Through home health care monitoring, Addison can conduct a virtual examination, do a gait and fall-risk assessment, provide nutrition and fitness support, detect a lack of activity, deliver a range of notifications and even provide an outdoor pollen count.

ECG is working on the perfect balance for Addison so she’s “not too human and not too toy like,” Dorhmann said. “It’s not just a voice, it’s an experience.”

The results are “lower costs and proven outcomes,” he said, including reductions in patient mortality, pain and suffering, hospital visits and health complications, a lower cost of care and better overall health outcomes for patients and their families.

“We’re going to be helping people worldwide,” said Joe Baffoe, president of Addison Care, an ECG subsidiary.

“Insurance companies are very happy (patients) are complying with treatment plans,” Dorhmann said. And health care providers are loving it, he said, because ECG can provide all kinds of data to a patient’s clinical dashboard and for medical research – all while complying with the federal Health Insurance Portability and Accountability Act of 1996 (HIPAA), which mandates the privacy of an individual’s medical records and health information.

It’s also taking the burden off family members whose lives have been disrupted because of the care demanded by aging and infirm parents and other relatives, he said. And, it’s reducing the stress on seniors not only in terms of cost and quality of care, but because there is much less worry about losing their independence, Dorhmann said.

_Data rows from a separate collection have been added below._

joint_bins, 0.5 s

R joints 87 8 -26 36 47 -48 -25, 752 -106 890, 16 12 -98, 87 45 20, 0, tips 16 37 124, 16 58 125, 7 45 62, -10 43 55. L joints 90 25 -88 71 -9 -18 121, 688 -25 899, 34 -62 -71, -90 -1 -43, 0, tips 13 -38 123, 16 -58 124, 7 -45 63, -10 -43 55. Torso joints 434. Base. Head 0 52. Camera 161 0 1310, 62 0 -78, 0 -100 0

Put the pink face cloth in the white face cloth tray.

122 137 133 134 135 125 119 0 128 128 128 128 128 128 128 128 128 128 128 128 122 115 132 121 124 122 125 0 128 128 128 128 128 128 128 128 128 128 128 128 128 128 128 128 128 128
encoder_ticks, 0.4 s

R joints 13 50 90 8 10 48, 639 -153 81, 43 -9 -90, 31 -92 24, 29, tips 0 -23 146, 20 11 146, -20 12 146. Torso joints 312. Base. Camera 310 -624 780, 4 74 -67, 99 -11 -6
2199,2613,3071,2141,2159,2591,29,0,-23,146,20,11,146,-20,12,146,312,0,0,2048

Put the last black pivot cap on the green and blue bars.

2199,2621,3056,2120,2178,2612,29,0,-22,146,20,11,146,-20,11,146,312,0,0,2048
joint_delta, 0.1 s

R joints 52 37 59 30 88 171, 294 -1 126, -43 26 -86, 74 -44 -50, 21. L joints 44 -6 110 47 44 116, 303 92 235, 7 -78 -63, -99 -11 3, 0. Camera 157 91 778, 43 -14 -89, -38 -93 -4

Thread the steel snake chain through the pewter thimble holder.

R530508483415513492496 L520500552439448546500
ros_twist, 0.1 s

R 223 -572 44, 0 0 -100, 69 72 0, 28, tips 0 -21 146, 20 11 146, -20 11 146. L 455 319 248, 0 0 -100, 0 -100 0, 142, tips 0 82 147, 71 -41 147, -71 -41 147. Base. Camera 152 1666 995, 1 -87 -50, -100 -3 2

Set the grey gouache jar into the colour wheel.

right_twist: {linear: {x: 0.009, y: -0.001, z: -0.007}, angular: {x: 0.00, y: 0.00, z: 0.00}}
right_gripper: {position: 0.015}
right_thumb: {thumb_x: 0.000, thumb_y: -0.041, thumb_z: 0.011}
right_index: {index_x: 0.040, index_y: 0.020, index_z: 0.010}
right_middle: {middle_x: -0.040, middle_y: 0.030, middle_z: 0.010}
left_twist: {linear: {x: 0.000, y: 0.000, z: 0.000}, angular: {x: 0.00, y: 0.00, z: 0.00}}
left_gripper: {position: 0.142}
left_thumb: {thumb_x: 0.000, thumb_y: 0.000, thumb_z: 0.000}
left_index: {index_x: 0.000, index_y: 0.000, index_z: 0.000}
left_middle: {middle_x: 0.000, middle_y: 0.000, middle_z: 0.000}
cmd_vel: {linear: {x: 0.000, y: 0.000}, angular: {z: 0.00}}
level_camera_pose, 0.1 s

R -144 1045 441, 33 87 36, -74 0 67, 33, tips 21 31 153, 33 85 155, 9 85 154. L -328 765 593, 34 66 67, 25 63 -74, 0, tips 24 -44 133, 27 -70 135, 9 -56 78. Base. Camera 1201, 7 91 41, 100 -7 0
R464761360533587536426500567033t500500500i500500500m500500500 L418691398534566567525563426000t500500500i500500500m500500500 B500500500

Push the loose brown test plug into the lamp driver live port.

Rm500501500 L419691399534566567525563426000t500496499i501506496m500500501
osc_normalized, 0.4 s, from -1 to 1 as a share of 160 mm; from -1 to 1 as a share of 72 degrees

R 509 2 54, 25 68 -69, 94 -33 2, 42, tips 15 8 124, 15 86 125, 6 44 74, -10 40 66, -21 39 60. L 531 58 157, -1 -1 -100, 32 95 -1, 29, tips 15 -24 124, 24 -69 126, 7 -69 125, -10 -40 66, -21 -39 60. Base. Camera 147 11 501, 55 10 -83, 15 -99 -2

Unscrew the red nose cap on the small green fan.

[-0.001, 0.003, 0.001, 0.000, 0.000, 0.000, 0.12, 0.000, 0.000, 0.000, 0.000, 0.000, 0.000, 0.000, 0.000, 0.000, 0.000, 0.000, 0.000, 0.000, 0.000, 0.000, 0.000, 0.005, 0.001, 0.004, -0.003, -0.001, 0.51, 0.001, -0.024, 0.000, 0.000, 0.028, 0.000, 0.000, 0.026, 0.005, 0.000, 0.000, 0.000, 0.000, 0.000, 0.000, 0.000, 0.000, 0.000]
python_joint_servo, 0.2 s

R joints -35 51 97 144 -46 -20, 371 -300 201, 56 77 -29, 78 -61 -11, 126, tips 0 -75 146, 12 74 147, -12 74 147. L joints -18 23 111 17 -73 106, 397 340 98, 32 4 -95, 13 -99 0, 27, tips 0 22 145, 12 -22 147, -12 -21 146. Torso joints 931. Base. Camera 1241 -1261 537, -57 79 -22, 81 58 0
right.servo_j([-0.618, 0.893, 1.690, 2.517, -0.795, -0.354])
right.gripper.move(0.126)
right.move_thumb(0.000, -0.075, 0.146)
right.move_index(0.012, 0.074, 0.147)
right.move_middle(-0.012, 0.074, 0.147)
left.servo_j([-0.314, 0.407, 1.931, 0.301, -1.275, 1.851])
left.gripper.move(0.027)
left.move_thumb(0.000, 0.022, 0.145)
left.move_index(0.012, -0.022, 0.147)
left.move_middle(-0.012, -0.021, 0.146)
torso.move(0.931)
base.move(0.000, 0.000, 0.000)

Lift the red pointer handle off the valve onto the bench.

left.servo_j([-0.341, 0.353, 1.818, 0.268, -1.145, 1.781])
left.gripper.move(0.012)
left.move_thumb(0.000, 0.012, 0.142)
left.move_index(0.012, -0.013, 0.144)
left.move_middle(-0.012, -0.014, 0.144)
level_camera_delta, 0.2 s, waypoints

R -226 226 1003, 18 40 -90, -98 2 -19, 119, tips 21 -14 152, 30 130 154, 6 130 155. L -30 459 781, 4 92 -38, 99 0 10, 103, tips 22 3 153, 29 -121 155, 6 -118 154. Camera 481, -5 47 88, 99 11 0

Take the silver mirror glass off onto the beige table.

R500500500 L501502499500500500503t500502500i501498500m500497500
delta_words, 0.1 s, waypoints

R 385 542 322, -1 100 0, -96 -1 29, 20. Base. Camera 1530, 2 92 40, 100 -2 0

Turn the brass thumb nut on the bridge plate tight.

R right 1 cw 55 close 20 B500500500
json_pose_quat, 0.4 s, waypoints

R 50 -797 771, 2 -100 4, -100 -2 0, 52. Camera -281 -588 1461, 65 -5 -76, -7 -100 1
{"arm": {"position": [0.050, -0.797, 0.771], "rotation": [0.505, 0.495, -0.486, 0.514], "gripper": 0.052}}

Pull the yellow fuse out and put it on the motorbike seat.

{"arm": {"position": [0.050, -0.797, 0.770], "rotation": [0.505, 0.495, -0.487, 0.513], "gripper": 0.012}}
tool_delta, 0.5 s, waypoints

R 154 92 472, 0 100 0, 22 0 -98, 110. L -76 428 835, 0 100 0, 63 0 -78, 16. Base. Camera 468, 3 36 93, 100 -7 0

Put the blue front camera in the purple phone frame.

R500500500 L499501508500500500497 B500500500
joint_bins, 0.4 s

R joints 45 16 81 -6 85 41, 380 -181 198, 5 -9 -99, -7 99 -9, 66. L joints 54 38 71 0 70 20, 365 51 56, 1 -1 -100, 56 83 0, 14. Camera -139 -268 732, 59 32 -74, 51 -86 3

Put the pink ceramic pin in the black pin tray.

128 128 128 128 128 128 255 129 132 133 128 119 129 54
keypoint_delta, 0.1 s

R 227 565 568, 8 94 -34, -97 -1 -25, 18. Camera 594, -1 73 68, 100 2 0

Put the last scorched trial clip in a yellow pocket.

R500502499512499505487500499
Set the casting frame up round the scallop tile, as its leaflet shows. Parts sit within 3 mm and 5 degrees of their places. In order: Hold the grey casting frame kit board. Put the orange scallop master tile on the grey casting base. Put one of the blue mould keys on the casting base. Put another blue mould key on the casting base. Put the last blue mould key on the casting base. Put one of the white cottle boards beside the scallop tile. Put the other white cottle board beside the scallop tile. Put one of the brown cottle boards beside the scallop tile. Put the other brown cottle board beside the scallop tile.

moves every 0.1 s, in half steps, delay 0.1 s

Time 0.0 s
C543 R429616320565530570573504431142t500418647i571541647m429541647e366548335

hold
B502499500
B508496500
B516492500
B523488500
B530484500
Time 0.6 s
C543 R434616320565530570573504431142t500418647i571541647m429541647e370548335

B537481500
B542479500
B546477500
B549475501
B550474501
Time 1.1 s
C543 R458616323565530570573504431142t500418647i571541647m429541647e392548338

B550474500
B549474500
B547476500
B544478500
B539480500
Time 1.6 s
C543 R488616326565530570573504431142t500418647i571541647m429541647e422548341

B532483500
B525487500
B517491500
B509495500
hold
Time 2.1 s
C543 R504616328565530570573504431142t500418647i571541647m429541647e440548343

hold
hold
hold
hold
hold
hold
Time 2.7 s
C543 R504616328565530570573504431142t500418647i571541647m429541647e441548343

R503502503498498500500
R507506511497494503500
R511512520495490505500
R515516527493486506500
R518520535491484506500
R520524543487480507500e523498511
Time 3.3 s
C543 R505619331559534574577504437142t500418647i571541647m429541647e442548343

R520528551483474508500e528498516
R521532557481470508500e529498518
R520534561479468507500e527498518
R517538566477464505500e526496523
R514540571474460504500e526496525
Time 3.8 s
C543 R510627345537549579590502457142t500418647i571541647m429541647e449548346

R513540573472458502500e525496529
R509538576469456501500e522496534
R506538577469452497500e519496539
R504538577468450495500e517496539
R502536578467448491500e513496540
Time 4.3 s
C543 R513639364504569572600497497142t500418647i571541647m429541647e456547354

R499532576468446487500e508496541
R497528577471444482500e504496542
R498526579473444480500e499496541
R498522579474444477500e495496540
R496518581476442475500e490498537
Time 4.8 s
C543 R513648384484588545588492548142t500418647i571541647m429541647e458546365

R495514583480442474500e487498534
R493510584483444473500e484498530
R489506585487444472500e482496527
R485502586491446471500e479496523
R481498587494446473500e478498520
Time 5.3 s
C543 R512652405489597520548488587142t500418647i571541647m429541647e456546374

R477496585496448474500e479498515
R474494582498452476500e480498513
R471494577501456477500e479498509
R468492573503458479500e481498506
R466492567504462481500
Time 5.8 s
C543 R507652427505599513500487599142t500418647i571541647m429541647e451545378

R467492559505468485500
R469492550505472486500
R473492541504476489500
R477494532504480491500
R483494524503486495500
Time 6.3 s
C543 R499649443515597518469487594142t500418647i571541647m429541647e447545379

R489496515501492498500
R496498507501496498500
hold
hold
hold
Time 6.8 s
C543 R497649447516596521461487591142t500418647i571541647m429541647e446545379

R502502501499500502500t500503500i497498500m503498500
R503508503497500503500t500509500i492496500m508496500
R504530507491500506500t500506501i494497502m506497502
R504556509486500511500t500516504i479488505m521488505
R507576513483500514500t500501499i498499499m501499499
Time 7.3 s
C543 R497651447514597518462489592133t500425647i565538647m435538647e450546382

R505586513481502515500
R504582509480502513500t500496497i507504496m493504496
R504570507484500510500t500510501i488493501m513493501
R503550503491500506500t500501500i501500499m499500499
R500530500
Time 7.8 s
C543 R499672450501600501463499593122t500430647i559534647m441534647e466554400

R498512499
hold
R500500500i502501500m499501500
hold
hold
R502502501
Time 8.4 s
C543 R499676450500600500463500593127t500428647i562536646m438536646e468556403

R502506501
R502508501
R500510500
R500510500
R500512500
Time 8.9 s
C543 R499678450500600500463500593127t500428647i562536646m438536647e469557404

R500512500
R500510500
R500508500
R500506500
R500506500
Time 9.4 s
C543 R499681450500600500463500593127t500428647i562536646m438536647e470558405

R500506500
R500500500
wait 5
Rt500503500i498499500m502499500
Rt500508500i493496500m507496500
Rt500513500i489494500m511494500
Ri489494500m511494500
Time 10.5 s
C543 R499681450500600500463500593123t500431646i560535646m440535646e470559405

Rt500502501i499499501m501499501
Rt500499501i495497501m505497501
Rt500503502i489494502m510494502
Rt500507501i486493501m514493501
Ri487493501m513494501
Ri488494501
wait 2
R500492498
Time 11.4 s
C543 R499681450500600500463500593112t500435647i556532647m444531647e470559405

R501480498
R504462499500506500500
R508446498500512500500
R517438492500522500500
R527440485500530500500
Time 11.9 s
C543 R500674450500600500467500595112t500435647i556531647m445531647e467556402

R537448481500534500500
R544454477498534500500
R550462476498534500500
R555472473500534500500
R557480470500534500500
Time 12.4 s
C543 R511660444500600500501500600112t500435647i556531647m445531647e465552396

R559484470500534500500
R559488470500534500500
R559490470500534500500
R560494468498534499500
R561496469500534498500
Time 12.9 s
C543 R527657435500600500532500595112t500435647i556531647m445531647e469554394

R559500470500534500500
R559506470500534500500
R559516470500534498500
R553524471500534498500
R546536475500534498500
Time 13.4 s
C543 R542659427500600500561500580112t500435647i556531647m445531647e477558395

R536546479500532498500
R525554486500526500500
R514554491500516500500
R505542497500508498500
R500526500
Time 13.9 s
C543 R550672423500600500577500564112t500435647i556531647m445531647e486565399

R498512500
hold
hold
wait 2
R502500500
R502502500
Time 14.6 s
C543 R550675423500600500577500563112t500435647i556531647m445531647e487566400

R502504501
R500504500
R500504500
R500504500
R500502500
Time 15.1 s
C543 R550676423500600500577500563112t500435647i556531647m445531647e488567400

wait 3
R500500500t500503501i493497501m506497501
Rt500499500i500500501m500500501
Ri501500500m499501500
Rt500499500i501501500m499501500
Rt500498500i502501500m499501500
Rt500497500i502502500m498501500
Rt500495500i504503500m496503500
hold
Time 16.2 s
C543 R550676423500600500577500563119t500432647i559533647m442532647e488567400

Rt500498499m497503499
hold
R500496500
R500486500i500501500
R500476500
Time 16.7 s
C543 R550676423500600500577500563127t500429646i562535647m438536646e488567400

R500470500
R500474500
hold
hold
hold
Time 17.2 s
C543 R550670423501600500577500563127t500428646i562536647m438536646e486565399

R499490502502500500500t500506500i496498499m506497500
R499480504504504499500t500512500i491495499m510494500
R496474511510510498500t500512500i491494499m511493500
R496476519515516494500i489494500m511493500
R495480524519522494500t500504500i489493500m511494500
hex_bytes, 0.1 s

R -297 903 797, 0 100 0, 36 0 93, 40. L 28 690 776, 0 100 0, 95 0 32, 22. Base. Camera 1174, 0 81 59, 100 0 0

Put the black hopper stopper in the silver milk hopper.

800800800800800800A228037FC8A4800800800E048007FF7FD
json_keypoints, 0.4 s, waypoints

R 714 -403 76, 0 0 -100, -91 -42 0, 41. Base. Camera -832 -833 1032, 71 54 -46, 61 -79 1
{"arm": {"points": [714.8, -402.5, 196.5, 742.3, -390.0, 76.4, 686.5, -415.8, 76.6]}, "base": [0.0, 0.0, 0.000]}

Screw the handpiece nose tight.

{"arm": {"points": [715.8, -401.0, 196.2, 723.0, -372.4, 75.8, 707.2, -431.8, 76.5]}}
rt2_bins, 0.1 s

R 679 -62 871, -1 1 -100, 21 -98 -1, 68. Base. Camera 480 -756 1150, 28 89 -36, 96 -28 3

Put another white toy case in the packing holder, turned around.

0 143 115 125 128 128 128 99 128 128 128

ECG’s existing and developing partners include physicians and home health care providers, along with rehabilitation centers, medical equipment companies, hospitals, senior living professionals, specialists in everything from audiology to eye care and a host of device partners.

With thousands of customers and nearly $40 million in investments so far, Dorhmann said major investment banks and “big strategic partners” are pumping additional capital into ECG. Future plans include building a tech campus on Las Cruces’ East Mesa with 1,100 employees.

Dorhmann founded ECG seven years ago, and since moving it to Las Cruces has more than doubled his workforce to 100-plus employees.